A simple LLM call: one input, one output. An agent: the LLM can use tools, observe results, and decide next actions in a loop until a goal is achieved. Agent loop: (1) LLM receives task + available tools, (2) LLM decides to call a tool, (3) tool executes, result returned to LLM, (4) LLM uses result to decide next step or produce final answer. Examples: an agent that can search the web, write and execute code, read emails, then synthesize a report. Frameworks: LangChain, LlamaIndex, Vercel AI SDK.


âš¡ One-line Interview Answer

A simple LLM call: one input, one output.

🧠 Simple Definition (Word-for-word)

Manual evaluation doesn't scale.


âš¡ Super Simple Line

Automated approaches: LLM-as-judge (use a separate LLM to rate the output against a rubric), reference-based evaluation (compare to gold standard answers with BLEU/ROUGE for text tasks), task-specific metrics (accuracy for classification, F1 for extraction), embedding similarity between expected and actual output, A/B testing with user engagement signals (click-through, thumbs up/down).


âš¡ Key Details & Explanation

Manual evaluation doesn't scale. Automated approaches: LLM-as-judge (use a separate LLM to rate the output against a rubric), reference-based evaluation (compare to gold standard answers with BLEU/ROUGE for text tasks), task-specific metrics (accuracy for classification, F1 for extraction), embedding similarity between expected and actual output, A/B testing with user engagement signals (click-through, thumbs up/down). Build an eval dataset from real usage patterns and run it on every model/prompt change.


âš¡ One-line Interview Answer

Manual evaluation doesn't scale.

🧠 Simple Definition (Word-for-word)

Never trust model output blindly.


âš¡ Super Simple Line

Ask for a strict JSON schema, parse it defensively, and validate it with a runtime validator such as zod or JSON Schema before using it.


âš¡ Key Details & Explanation

Never trust model output blindly. Ask for a strict JSON schema, parse it defensively, and validate it with a runtime validator such as zod or JSON Schema before using it. If parsing fails, retry with a repair prompt or fall back to a safer path. This matters because LLMs may return extra text, missing fields, wrong types, or hallucinated keys even when they usually behave well.


âš¡ One-line Interview Answer

Never trust model output blindly.

🧠 Simple Definition (Word-for-word)

Plan for fallback.


âš¡ Super Simple Line

Use timeouts, retries with backoff, circuit breakers, and clear error handling in the UI.


âš¡ Key Details & Explanation

Plan for fallback. Use timeouts, retries with backoff, circuit breakers, and clear error handling in the UI. For critical paths, keep a secondary provider or cheaper backup model, though responses may differ so test prompt portability. Log provider latency, error rates, and token usage separately so you can detect degradation quickly. In production, graceful degradation is better than a hard outage.

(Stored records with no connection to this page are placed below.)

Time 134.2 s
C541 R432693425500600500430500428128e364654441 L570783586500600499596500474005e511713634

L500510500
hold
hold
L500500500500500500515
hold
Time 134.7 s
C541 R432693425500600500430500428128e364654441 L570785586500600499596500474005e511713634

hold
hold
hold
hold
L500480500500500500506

âš¡ One-line Interview Answer

Plan for fallback.

🧠 Simple Definition (Word-for-word)

Main concerns: sending sensitive data to third-party models, prompt injection from untrusted content, data retention policies, and leaking secrets through tool use.


âš¡ Super Simple Line

Mitigations: redact or avoid PII where possible, isolate tool permissions, validate tool inputs and outputs, use allowlists for actions, and understand your model provider's retention settings.

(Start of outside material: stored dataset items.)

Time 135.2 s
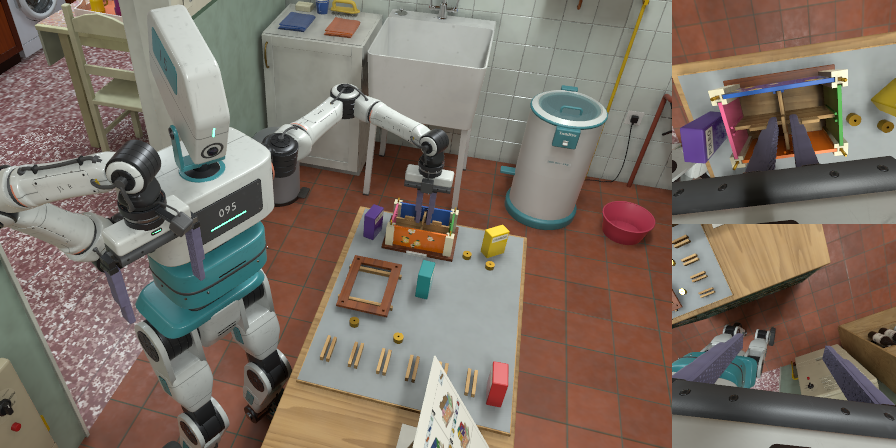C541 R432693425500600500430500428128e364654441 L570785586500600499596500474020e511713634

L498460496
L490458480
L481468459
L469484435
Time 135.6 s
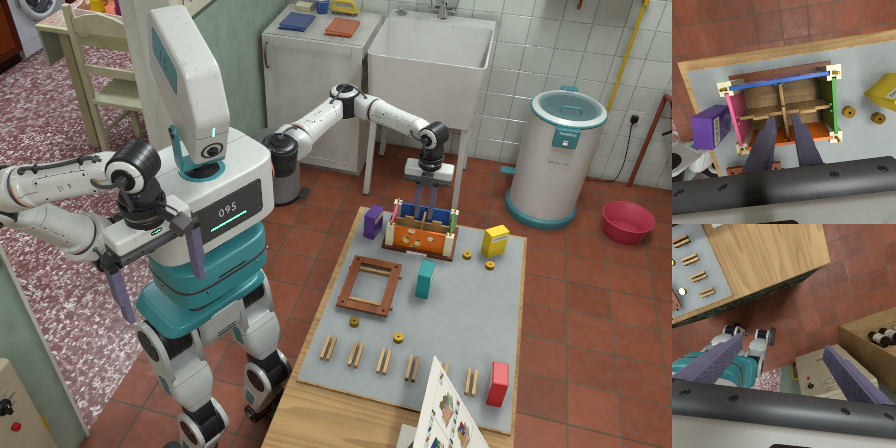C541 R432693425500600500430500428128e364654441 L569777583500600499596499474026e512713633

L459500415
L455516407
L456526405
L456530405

âš¡ Key Details & Explanation

Main concerns: sending sensitive data to third-party models, prompt injection from untrusted content, data retention policies, and leaking secrets through tool use. Mitigations: redact or avoid PII where possible, isolate tool permissions, validate tool inputs and outputs, use allowlists for actions, and understand your model provider's retention settings. For RAG systems, treat retrieved documents as untrusted input and instruct the model not to follow embedded malicious instructions. The main thing I would emphasize is the threat model: what can an attacker do, and which protection stops that attack. Security answers become stronger when they connect the risk to the mitigation.


âš¡ One-line Interview Answer

Main concerns: sending sensitive data to third-party models, prompt injection from untrusted content, data retention policies, and leaking secrets through tool use.